System.IO.Compression

M

Mark Rae

Hi,

In v1.1, I used the Chilkat component for compression support, but am now
looking at using the new System.IO.Compression namespace in .NET2

I found this article on the web:
http://www.developer.com/net/net/article.php/3510026 which explains how to
compress and decompress files, and the code certainly works, but the author
mentions that the decompression method is not very efficient because it has
to read the compressed file twice in order to know how large it is.

Can anyone tell me if there is a better / more efficient way to do that?

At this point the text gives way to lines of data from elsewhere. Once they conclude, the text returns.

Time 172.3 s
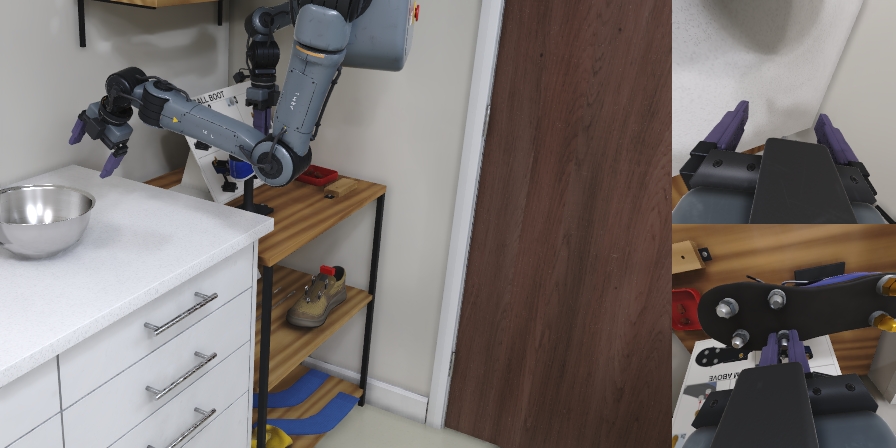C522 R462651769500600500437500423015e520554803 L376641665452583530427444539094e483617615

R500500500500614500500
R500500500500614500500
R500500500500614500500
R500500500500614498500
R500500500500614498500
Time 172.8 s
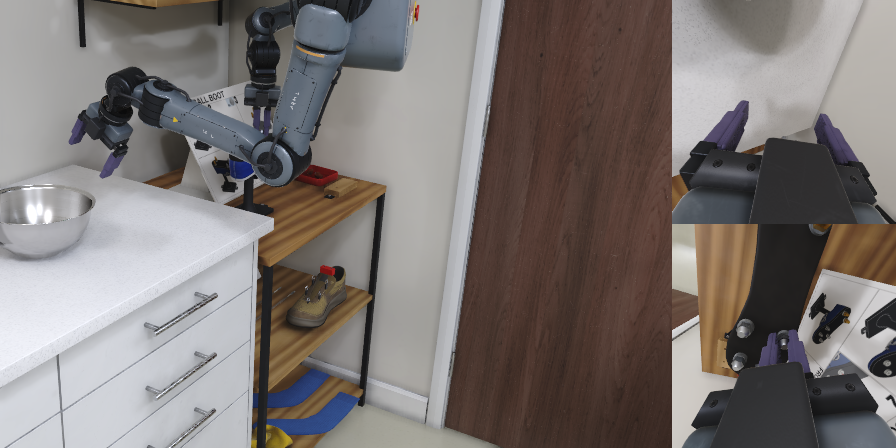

Any assistance gratefully received.

Mark
 
J

Jon Skeet [C# MVP]

Mark said:
In v1.1, I used the Chilkat component for compression support, but am now
looking at using the new System.IO.Compression namespace in .NET2

I found this article on the web:
http://www.developer.com/net/net/article.php/3510026 which explains how to
compress and decompress files, and the code certainly works, but the author
mentions that the decompression method is not very efficient because it has
to read the compressed file twice in order to know how large it is.

Can anyone tell me if there is a better / more efficient way to do that?

You could decompress by writing each decompressed chunk you read into a
MemoryStream instead, then get the array after that. You might waste a
bit of time/memory copying things around, but it would only need to
read the data once.

Jon
 
M

Mark Rae

You could decompress by writing each decompressed chunk you read into a
MemoryStream instead, then get the array after that. You might waste a
bit of time/memory copying things around, but it would only need to
read the data once.

Yes, I see what you're saying.

I'm also reading quite a few postings around the net that the new
System.IO.Compression functionality "isn't very good", at least not for file
compression / decompression - is this the general consensus around here?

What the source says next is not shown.